See Java Language Changes for a summary of updated language features in Java SE 9 and subsequent releases.
See JDK Release Notes for information about new features, enhancements, and removed or deprecated options for all JDK releases.
The TemporalAdjuster interface, in the java.time.temporal package, provides methods that take a Temporal value and return an adjusted value. The adjusters can be used with any of the temporal-based types.
If an adjuster is used with a ZonedDateTime, then a new date is computed that preserves the original time and time zone values.
The TemporalAdjusters class (note the plural) provides a set of predefined adjusters for finding the first or last day of the month, the first or last day of the year, the last Wednesday of the month, or the first Tuesday after a specific date, to name a few examples. The predefined adjusters are defined as static methods and are designed to be used with the static import statement.
The following example uses several TemporalAdjusters methods, in conjunction with the with method defined in the temporal-based classes, to compute new dates based on the original date of 15 October 2000:
LocalDate date = LocalDate.of(2000, Month.OCTOBER, 15); DayOfWeek dotw = date.getDayOfWeek(); System.out.printf("%s is on a %s%n", date, dotw); System.out.printf("first day of Month: %s%n", date.with(TemporalAdjusters.firstDayOfMonth())); System.out.printf("first Monday of Month: %s%n", date.with(TemporalAdjusters.firstInMonth(DayOfWeek.MONDAY))); System.out.printf("last day of Month: %s%n", date.with(TemporalAdjusters.lastDayOfMonth())); System.out.printf("first day of next Month: %s%n", date.with(TemporalAdjusters.firstDayOfNextMonth())); System.out.printf("first day of next Year: %s%n", date.with(TemporalAdjusters.firstDayOfNextYear())); System.out.printf("first day of Year: %s%n", date.with(TemporalAdjusters.firstDayOfYear()));
This produces the following output:
2000-10-15 is on a SUNDAY first day of Month: 2000-10-01 first Monday of Month: 2000-10-02 last day of Month: 2000-10-31 first day of next Month: 2000-11-01 first day of next Year: 2001-01-01 first day of Year: 2000-01-01
You can also create your own custom adjuster.
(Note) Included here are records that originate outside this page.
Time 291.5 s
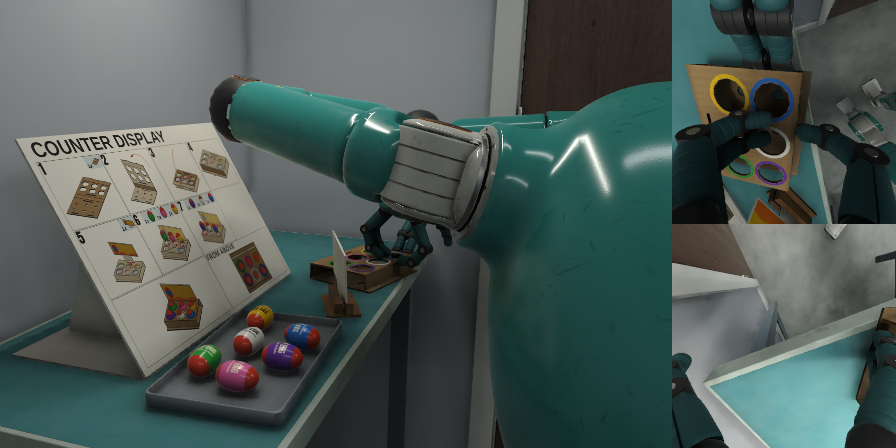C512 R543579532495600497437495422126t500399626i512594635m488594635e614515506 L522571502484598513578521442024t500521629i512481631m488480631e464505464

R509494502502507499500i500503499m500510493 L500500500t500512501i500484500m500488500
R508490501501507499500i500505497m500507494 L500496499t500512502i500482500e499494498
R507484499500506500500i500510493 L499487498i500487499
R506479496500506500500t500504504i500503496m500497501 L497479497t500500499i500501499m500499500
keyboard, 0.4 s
To do this, you create a class that implements the TemporalAdjuster interface with a
adjustInto(Temporal) method. The
PaydayAdjuster
class from the
NextPayday
example is a custom adjuster. The PaydayAdjuster evaluates the passed-in date and returns the next payday, assuming that payday occurs twice a month: on the 15th, and again on the last day of the month. If the computed date occurs on a weekend, then the previous Friday is used. The current calendar year is assumed.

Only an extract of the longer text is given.